Vediamo chi non bramiamo. A te la lode”».
In quell’istante il governante ordinò per lui un gruzzolo di denaro che gli sarebbe bastato per i giorni freddi e caldi. Sedettero intrattenendosi in discorsi sulla passione amorosa, sull’affetto e su ciò che chiede l’anima per sé in grazia e conforto. Giunse allora la notizia al governante che il nemico gli aveva sbarrato la strada tra lui e il suo paese. Crebbè allora l’agitazione e la palpitazione nel suo cuore. Il suo gruppo era infatti minuto e non aveva modo di opporsi. Tacque a lungo pensoso. Recitò allora citando addolorato:
«Quale è la soluzione della ragione, quando si volgono i nemici E volgliono scoccare le frecce e si frantumano le brame?»
Si alzò dunque Abū al-Ẓafar tra le fila degli uomini e recitò improvvisando sul momento:
182
«Deve accettare ciò che lo ha colpito
E impegnarsi in ciò che il destino ha reso gelido».
I presenti si arrovellarono allora nel pensare a come rendere un verso simile a quello di Abū al-Ẓafar. Disse il governante: «In questo verso non vi è “se” o “magari”. Giuro sulla casa visitata dagli angeli227 che non vi è risposta al verso famoso se non questo verso fiorito. Non vi è dubbio che Abū al-Ẓafar ha dedotto la perla che appare nei suoi cieli e ha versificato le perle nei suoi fili. Ha posto ogni cosa al suo posto. Distingue il parlare mediocre da quello raffinato. Quanto al suo verso è un verso magnifico e – a ragione – è prova di finezza e perfezione». Accettò allora il governante il bacio implorando umilmente per l’intercessione del Profeta e della sua famiglia.
Non cessammo di far piombare dal cielo grandine come pezzi di montagne. Furono annientati le cavalcature, i cammelli e gli uomini del nemico. Si prostrò l’emiro ringraziando per l’esaudimento della sua preghiera, felice per la grande prova da cui Dio lo aveva sollevato. Andò innanzi a lui Abū al-Ẓafar e si rallegrò con lui della vittoria e del successo.
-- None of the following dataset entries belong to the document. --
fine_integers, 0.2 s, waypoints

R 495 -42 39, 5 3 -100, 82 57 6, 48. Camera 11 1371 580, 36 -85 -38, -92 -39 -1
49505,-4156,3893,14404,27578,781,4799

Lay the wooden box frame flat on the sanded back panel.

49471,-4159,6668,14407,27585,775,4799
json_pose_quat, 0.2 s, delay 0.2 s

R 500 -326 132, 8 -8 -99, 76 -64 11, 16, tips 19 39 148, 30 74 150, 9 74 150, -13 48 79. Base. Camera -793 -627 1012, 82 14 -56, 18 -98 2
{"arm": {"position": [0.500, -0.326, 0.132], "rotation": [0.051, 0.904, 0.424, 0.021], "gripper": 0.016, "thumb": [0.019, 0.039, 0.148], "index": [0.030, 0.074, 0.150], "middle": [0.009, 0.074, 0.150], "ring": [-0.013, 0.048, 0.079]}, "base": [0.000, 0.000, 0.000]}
Gli disse allora il governatore: «Tutto ciò è grazie alla benedizione del tuo suggerimento e del tuo verso i quali sono figli dell’efficacia della tue parole. A Dio si deve attribuire la tua opera per la soluzione della mia questione sulla scienza di al- badiʿ, Lui ha concesso con ciò la perla centrale della collana della retorica».
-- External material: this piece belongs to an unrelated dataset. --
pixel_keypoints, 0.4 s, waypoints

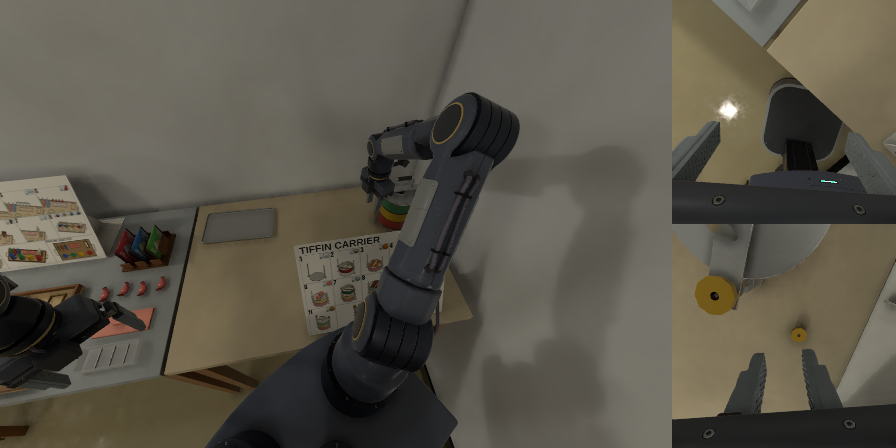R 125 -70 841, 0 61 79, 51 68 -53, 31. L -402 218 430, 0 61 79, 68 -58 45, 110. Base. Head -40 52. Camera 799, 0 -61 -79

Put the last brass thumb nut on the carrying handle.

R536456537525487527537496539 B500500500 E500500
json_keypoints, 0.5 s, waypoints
Rispose: «Dio renda duraturo il tuo benessere. Ti siano bastanti le ingiurie e le vendette. Non ho ricavato ciò dalla scienze letterarie. Questo è quanto di cui sono stato provvisto dai doni della religione».
Rispose allora: «Buon pro ti faccia questo aiuto oltreterreno, questo vanto religioso e anche mondano».
Gli diede molti doni e vestiti. Non li portò con se gareggiando nella vanteria. Viaggiai pensando a quanto era accaduto loro: la vittoria con la discesa della grandine e l’acqua. Ho proferito il detto che segue: non eri tu a scagliar quando li scagliavi era invece Dio che li scagliava228.
227 Corano, 52:4. “La casa visitata dagli angeli è la Mecca” (AA.VV., al-Tafsīr al-Mawḍūʿī li’-sūar al-
Qur’ān al-Karīm, ed.2010, vol.7, pag. 469).